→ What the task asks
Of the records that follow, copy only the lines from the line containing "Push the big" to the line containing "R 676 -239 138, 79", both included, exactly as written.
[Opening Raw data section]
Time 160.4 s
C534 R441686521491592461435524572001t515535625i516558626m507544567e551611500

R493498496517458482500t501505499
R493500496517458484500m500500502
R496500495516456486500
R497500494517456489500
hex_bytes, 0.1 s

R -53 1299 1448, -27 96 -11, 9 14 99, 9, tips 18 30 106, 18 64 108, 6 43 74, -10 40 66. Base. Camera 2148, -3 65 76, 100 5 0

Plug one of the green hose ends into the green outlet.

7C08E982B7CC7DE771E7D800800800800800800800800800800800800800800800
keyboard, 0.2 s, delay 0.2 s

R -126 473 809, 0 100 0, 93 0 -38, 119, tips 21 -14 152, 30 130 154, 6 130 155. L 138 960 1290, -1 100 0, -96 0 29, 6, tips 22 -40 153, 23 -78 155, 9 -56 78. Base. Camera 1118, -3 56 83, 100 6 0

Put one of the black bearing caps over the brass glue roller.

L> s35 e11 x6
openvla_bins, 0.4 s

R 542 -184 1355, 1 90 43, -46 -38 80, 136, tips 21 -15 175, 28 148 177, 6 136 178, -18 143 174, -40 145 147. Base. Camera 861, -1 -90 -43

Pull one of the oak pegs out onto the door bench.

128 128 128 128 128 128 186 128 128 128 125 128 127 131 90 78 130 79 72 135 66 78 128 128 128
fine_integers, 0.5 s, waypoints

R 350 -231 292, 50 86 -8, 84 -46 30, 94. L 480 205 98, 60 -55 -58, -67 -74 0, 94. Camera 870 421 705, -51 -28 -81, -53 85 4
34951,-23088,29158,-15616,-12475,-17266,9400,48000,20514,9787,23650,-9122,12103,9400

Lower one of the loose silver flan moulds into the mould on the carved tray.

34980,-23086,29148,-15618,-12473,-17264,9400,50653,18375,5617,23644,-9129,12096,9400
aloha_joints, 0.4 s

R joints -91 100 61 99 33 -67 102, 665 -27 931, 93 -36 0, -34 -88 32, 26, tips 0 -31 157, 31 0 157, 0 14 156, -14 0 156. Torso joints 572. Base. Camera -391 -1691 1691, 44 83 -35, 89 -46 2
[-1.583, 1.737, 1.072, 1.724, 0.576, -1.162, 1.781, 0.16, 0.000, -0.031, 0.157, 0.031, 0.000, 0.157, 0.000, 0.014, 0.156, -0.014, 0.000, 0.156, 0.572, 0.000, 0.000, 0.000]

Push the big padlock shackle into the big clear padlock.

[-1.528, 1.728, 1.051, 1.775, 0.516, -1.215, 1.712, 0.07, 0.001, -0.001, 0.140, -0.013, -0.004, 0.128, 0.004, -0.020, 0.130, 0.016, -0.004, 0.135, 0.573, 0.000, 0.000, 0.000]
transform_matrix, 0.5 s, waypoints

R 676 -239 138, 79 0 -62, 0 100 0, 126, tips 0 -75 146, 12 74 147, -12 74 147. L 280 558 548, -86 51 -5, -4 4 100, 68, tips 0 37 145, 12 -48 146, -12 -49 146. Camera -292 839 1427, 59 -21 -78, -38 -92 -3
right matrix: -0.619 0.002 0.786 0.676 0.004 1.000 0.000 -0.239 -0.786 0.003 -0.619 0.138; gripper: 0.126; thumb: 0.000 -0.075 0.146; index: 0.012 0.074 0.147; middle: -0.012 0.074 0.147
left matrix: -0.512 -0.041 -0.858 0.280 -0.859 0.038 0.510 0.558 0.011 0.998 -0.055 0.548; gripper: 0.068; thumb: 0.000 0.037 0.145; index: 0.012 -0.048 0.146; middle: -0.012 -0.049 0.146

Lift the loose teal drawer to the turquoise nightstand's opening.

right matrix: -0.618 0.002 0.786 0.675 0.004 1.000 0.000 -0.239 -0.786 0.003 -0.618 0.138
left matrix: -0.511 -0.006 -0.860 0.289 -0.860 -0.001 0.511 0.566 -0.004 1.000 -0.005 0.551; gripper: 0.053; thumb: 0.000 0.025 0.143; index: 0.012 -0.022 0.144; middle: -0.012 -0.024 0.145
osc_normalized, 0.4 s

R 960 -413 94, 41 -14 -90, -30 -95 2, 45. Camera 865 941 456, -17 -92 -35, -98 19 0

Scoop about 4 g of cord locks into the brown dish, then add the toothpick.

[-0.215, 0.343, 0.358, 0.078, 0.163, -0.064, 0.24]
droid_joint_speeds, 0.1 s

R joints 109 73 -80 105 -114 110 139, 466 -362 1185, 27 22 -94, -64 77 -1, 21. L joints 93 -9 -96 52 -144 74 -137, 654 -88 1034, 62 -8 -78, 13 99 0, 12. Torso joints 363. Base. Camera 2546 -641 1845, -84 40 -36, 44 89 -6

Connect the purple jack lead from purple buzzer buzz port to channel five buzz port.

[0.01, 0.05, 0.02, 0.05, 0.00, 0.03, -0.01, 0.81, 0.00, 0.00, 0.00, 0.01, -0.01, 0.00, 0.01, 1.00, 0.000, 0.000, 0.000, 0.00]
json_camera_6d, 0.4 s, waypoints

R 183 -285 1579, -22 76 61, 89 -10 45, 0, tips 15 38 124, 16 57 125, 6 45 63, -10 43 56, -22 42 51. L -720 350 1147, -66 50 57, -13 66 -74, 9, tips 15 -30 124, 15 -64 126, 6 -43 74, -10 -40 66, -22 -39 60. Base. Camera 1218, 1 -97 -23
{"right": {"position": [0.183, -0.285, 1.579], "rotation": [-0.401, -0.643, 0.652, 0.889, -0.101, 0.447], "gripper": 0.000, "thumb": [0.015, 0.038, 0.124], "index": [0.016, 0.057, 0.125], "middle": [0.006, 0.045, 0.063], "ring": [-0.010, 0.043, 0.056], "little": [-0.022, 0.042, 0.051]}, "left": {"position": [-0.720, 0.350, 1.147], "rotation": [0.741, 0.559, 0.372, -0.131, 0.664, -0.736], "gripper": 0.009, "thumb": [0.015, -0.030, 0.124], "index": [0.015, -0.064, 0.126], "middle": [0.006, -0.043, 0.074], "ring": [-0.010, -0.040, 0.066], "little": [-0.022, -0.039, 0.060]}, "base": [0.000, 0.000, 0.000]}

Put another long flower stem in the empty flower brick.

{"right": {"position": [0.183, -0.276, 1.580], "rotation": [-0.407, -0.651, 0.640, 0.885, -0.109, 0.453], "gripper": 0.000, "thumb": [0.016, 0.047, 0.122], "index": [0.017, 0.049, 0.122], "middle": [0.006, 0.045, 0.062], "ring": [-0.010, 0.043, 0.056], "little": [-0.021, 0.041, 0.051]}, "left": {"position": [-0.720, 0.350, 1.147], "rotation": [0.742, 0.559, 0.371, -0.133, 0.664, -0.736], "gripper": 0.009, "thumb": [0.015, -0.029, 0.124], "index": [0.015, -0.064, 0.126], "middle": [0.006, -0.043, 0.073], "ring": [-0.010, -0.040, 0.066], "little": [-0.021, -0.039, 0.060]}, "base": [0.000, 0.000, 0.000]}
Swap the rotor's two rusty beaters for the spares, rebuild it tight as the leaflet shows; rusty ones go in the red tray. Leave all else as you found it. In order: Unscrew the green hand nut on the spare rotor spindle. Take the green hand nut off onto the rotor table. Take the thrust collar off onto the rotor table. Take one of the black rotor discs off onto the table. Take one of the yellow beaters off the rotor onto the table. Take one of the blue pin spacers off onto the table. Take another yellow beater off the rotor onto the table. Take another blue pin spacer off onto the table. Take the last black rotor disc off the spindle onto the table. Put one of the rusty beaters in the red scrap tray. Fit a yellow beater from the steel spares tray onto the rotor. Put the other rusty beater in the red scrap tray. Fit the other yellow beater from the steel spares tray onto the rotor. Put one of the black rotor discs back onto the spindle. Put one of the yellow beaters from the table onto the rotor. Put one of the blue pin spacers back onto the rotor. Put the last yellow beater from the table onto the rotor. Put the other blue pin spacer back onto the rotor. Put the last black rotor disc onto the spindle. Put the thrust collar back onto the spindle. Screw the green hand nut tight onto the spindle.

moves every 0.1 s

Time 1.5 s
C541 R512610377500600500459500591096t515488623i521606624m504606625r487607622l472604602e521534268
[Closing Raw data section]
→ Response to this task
Push the big padlock shackle into the big clear padlock.

[-1.528, 1.728, 1.051, 1.775, 0.516, -1.215, 1.712, 0.07, 0.001, -0.001, 0.140, -0.013, -0.004, 0.128, 0.004, -0.020, 0.130, 0.016, -0.004, 0.135, 0.573, 0.000, 0.000, 0.000]
transform_matrix, 0.5 s, waypoints

R 676 -239 138, 79 0 -62, 0 100 0, 126, tips 0 -75 146, 12 74 147, -12 74 147. L 280 558 548, -86 51 -5, -4 4 100, 68, tips 0 37 145, 12 -48 146, -12 -49 146. Camera -292 839 1427, 59 -21 -78, -38 -92 -3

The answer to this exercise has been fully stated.